Produsen minyak goreng (migor) menolak kewajiban fortifikasi (penambahan) vitamin A. Pasalnya, aturan ini akan menjadi pemborosan bagi devisa negara karena produsen harus mengimpor vitamin A sintetik. Selain itu, bisa menimbulkan risiko hukum bagi perusahaan jika tidak memenuhi kewajiban.

DIREKTUR Eksekutif Gabungan Industri Minyak Nabati Indonesia (GIMNI) Sahat Sinaga menjelaskan, alasan produsen menolak mandatori fortifikasi vitamin A minyak goreng. Sebab, kebijakan penambahan vitamin A sintetis haruslah diimpor dari perusahaan di negara lain.

“Jika fortifikasi menjadi wajib, akibatnya Indonesia bergantung kepada impor Vitamin A sintetik. Setiap tahun, kita akan buang devisa ratusan juta dolar ke luar negeri,” kata Sahat di Jakarta, kemarin.

Persoalan lain adalah efektivitas fortifikasi vitamin A di minyak goreng sawit.
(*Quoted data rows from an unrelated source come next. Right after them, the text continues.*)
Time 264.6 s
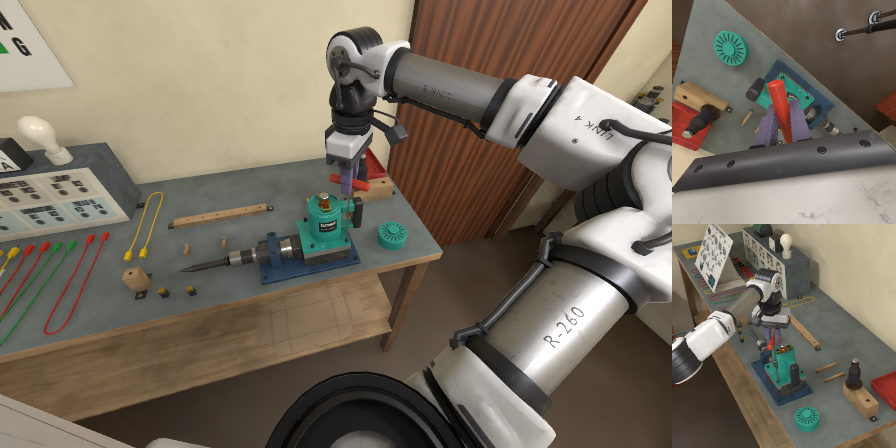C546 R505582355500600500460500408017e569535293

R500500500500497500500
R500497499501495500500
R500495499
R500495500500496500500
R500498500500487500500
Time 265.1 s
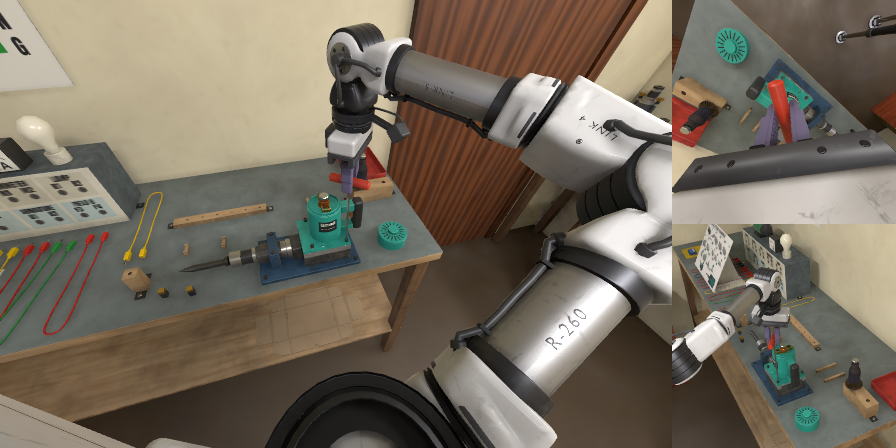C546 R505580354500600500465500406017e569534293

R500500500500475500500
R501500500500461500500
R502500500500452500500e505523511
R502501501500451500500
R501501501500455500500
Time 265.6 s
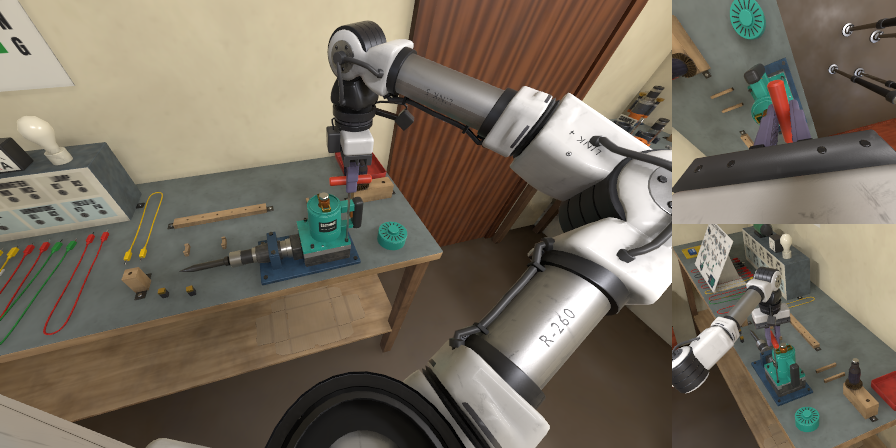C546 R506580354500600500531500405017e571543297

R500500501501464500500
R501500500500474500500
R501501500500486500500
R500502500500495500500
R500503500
Karena ada rentang waktu pengiriman minyak goreng dari pabrik sampai ke masyarakat. Isu ini terkait dengan stabilitas Vitamin A mulai dari pabrik sampai ke retailer dan retensi vitamin A pada saat penggorengan.

“Tidak ada jaminan berapa kadar kandungan vitamin A sampai di tangan konsumen. Apabila di bawah ambang batas, kami (produsen) bisa dituntut,” ucap Sahat.

Produsen juga khawatir dengan adanya kata penambahan Vitamin A. Sebab, jika tidak ditambahkan vitamin A meskipun mengandung fortifikan alamiah beta karoten yang setara dengan aktifitas vitamin A 45 IU/g, minyak goreng sawit tidak dapat digolongkan sebagai minyak goreng sesuai SNI meskipun berasal minyak sawit.

Sahat mengusulkan, pengecualian untuk kebijakan fortifikasi vitamin A. Aturan fortifikasi sebaiknya sukarela bukan mandatori. “Kita belum tahu seberapa efektif fortifikasi. Yang pasti penambahan vitamin A membuat devisa negara tersedot ke luar negeri,” kata Sahat.

Peluang Monopoli

Direktur Eksekutifpalm oilAgribusiness Strategic Policy Institute (PASPI) Tungkot Sipayung telah mengirimkan surat ke Ditjen Industri Agro Kementerian Perindustrian (Kemenperin) pada 13 Juli 2018. Menurutnya, aturan fortifikasi tidak berdasarkan kepada perintah perundang-undangan melainkan sebatas permintaan Meteri Kesehatan melalui surat kepada Kemenperin pada 2012 lalu.

Penambahan vitamin A sintetik berpeluang menciptakan monopoli. Karena pemasok vitamin A ini terbatas kepada dua negara saja. Tidak menutup kemungkinan produsen vitamin A bisa mengendalikan industri minyak goreng sawit di dalam negeri. Itu sebabnya, fortifikasi berpotensi melanggar Undang-Undang No. 5 Tahun 1999 mengenai Larangan Praktek Monopoli dan Persaingan Usaha Tidak Sehat.

Pihaknya mendukung SNI minyak gorengsawityang masih dalam proses penyusunan. Tetapi untuk fortifikasi sebaiknya sukarela.

Menurut dia, untuk mengatasi defisiensi vitamin A termasuk stunting anak balita di Indonesia dapat diatasi dengan dua cara. Pertama pemberian vitamin A langsung kepada balita. Kedua, fortifikasi vitamin A kepada produk makanan/minuman balita melalui peraturan Menteri Perindustrian sendiri.

Untuk diketahui, saat ini Kemenperin sedang menyusun revisi Peraturan Menteri Perindustrian No.87 Tahun 2013 tentang Pemberlakuan SNI 7709 2012 Minyak Gorengsawitdan terkait penambahan fortifikasi Vitamin A.